Strafbaarheid van de verdachte
De verdachte is strafbaar aangezien geen omstandigheid is gebleken of aannemelijk geworden die de verdachte niet strafbaar zou doen zijn.
Oplegging van straf en/of maatregel
De hierna te melden strafoplegging is in overeenstemming met de aard en de ernst van het bewezen verklaarde delict en de omstandigheden waaronder dit delict is begaan, mede gelet op de persoon van verdachte, zoals ter terechtzitting is gebleken.
De verdachte heeft zich schuldig gemaakt aan het telen van hennep. Hij heeft - puur voor het geldelijk gewin - een stof geproduceerd en in het maatschappelijk verkeer gebracht die schadelijk kan zijn voor de gebruikers van die stof. Het gebruik van de op lijst II van de Opiumwet voorkomende middelen - de hennepproducten - brengt risico's mee voor de gezondheid van gebruikers en veroorzaakt mede daardoor schade van velerlei aard in de samenleving. De verdachte heeft daaraan door zijn handelen bijgedragen.

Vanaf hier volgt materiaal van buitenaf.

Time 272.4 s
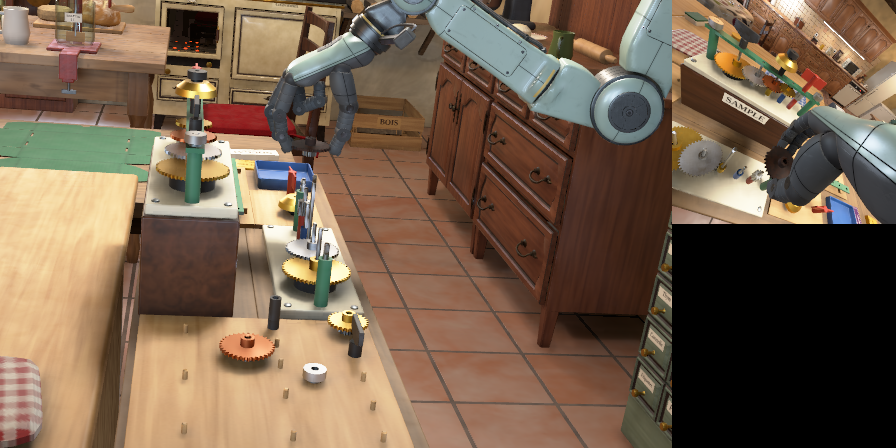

Het hof heeft bij het bepalen van de straf tevens rekening gehouden met het de verdachte betreffende uittreksel uit de justitiële documentatie van 4 april 2011, waaruit blijkt dat de verdachte eerder is veroordeeld, zij het ter zake van andersoortige strafbare feiten.

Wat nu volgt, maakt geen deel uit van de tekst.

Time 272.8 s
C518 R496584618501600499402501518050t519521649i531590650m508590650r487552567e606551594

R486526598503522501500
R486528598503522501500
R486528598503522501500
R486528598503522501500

Voorts heeft het hof rekening gehouden met de persoonlijke omstandigheden van de verdachte, zoals daarvan ter terechtzitting is gebleken.
Het hof stelt voorts vast dat de zaak in hoger beroep in het algemeen behoort te zijn afgerond met een einduitspraak binnen twee jaar nadat het rechtsmiddel is ingesteld, hetgeen in dit geval inhoudt dat de zaak op 20 mei 2011 behoorde te zijn afgerond.
Nu dit niet het geval is, is er gerekend vanaf die datum dus sprake van een overschrijding van de redelijke termijn, als bedoeld in artikel 6 van het Europees Verdrag ter bescherming van de rechten van de mens en de fundamentele vrijheden (EVRM), van 25 dagen.
Het hof ziet hierin geen aanleiding om in de strafmaat rekening te houden met deze geringe overschrijding. Naar het oordeel van het hof is de geconstateerde verdragsschending voldoende gecompenseerd met de enkele vaststelling dat inbreuk is gemaakt op artikel 6, lid 1, EVRM.
Op grond van het vorenstaande acht het hof de werkstraf die door de eerste rechter aan de verdachte is opgelegd, passend en geboden en zal het die opleggen. De duur van de werkstraf is in overeenstemming met de oriëntatiepunten voor straftoemeting die het hof hanteert in zaken van hennep-kwekerijen van vergelijkbare omvang als de hennepkwekerij van de verdachte.
Toepasselijke wettelijke voorschriften
Het hof heeft gelet op de artikelen 3 en 11 van de Opiumwet en de artikelen 22c, 22d, 57 en 63 van het Wetboek van Strafrecht. Deze voorschriften zijn toegepast, zoals zij golden ten tijde van het bewezen verklaarde.
Vernietigt het vonnis waartegen het hoger beroep is gericht en doet opnieuw recht:
Verklaart zoals hiervoor overwogen bewezen dat de verdachte het aan hem ten laste gelegde heeft begaan.
Verklaart niet bewezen hetgeen aan de verdachte meer of anders is ten laste gelegd dan hierboven is bewezen verklaard en spreekt de verdachte daarvan vrij.
Verklaart het bewezen verklaarde strafbaar, kwalificeert dit als hiervoor vermeld en verklaart de verdachte strafbaar.
Veroordeelt de verdachte tot een werkstraf voor de duur van 100 (honderd) uren, indien niet naar behoren verricht te vervangen door 50 (vijftig) dagen hechtenis.
Aldus gewezen door
mr. A. Dijkstra, voorzitter,
mr. K.J. van Dijk en mr. J. Dolfing, raadsheren,
in tegenwoordigheid van H. Kingma, griffier,
en op 14 juni 2011 ter openbare terechtzitting uitgesproken.